Picture this - a customer calls your support team directly because their subscription has expired and they want to renew. They never received an automated email or alert. Luckily, they were on the ball and knew time was nearly up. This is a call they had to make themselves, and there was a real risk the customer would let the subscription lapse, thus causing churn. Here would be an opportunity to improve the CX by looking into the alerts within the customer management software and ensuring no customers get missed.
All these interactions with the general population and their pain points gather into a feedback loop that gets shared with team leads and then onto product and project management teams.
Customer support can observe the customer journey at work and identify where gaps and opportunities exist. This is why investing in good hires, training and resources, technology and a strong team culture are vital for setting you and your customer support team up for success.
How the pandemic has changed CX
During the pandemic, a large portion of the developed world was forced to continue their lives from within their homes. The use of online platforms soared. Companies like Zoom became household names overnight.
Many new customers who hadn't previously dealt with businesses in an online setting were now forced to use digital tools and services.

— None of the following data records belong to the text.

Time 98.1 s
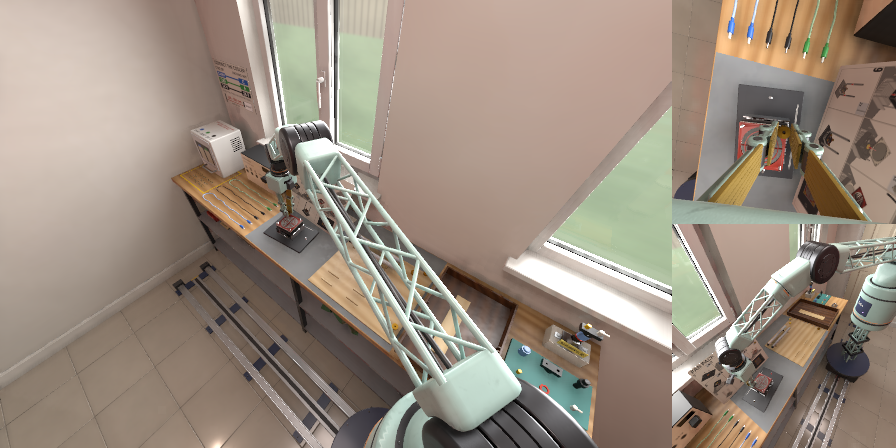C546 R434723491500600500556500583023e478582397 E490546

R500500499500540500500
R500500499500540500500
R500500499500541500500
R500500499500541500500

The influx of "noobie" customers had an importance of CX in two ways;
- A larger volume of customers naturally exposes poor experiences
- Less experienced customers don't follow normal patterns
- There was a boom in new SaaS and online service companies
As a result, the importance of CX was catalysed for a lot of companies that had ignored it in the past. When your customer service agents are passing back a flood of tickets reporting a bad experience, it's hard not to take notice.
Another less obvious trend during the pandemic was triggered by supply chain issues that left a lot of consumers unable to buy their regular branded products. Buying new products and trying new things meant that customers searched for new brand relationships. Savvy companies that valued CX saw this as an opportunity to throw resources behind their customer service teams to win new business.
FAQ
Q: What is CX?
A: Customer Experience (CX) is a blanket term for all customer interactions with a business. It's more commonly known by the efforts a company puts into its customer relationship.

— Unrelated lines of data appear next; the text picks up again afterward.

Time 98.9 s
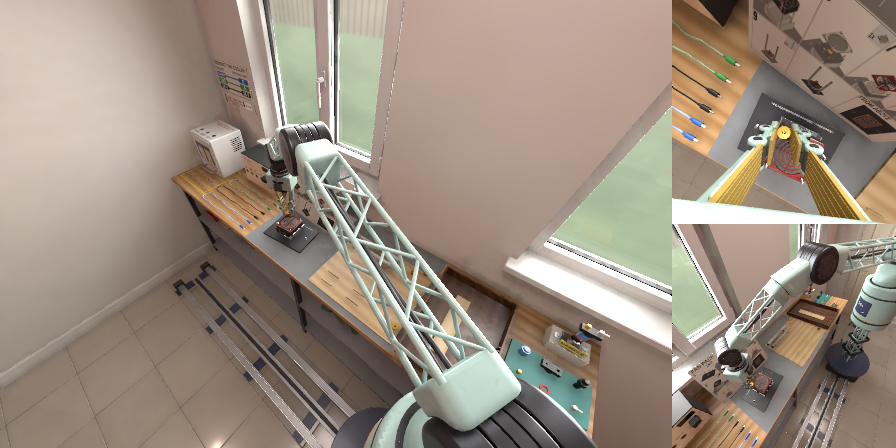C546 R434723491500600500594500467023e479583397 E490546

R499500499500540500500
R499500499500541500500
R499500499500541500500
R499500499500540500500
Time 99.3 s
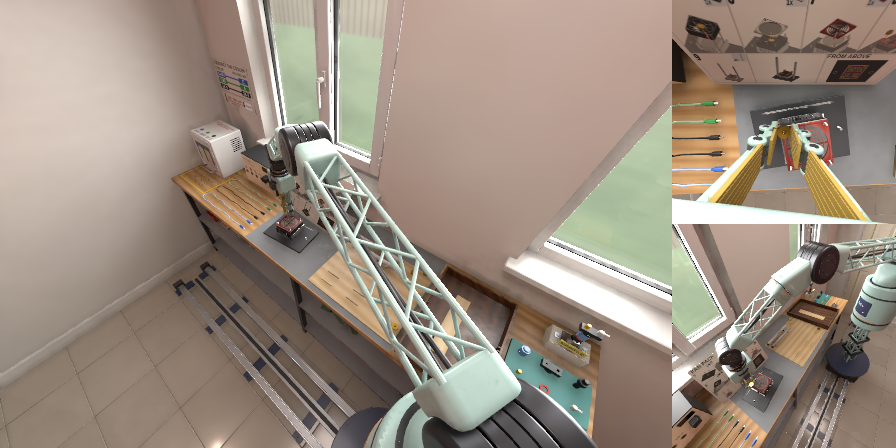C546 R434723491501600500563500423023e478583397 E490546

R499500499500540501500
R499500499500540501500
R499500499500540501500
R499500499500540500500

Q: What is a CX professional?
A: A Customer Experience professional works to analyse and improve how a business interacts with its customers. They typically work with a Customer Experience Management system to identify data trends and make suggestions for improving CX.
Q: What is a customer journey map?
A: A customer journey map is a visual representation of the path a customer takes from deciding to make a purchase to buying something with a business.

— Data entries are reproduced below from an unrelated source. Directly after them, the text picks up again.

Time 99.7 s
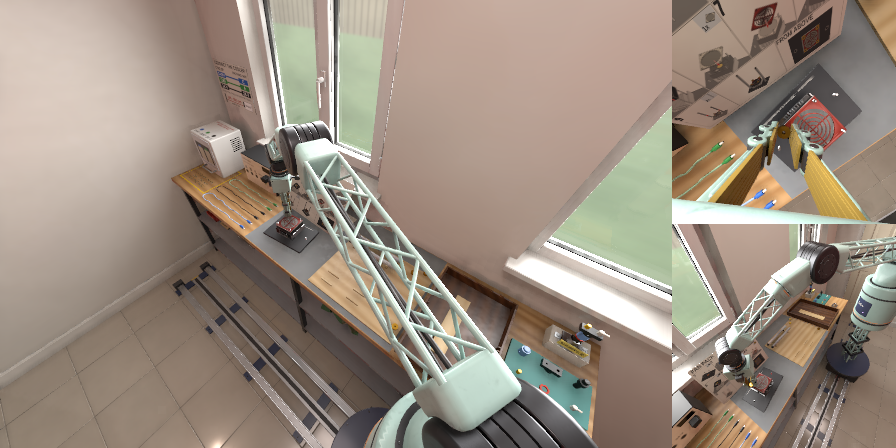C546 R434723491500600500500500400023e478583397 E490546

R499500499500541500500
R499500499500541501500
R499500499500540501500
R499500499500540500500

Q: What is the customer journey design process?
A: The customer journey design process involves thinking through every step a customer takes along the purchasing journey and optimising it to create a great customer experience.
Q: What's the difference between CX and UX (User Experience)?
User Experience (UX) is focused on providing users with the least friction as they interact with a product. UX mostly involves design and layout. Customer Experience (CX) is an umbrella term that describes all customer interactions and business interactions.
Conclusion
Does your organisation have a customer-first mindset? What CX initiatives do you have in place to improve the experience for your customers? You should get on board the CX train sharpish if you've answered anything less than two yeses. In the current economic marketplace, it's a business catastrophe to forget about your most important asset - your customer.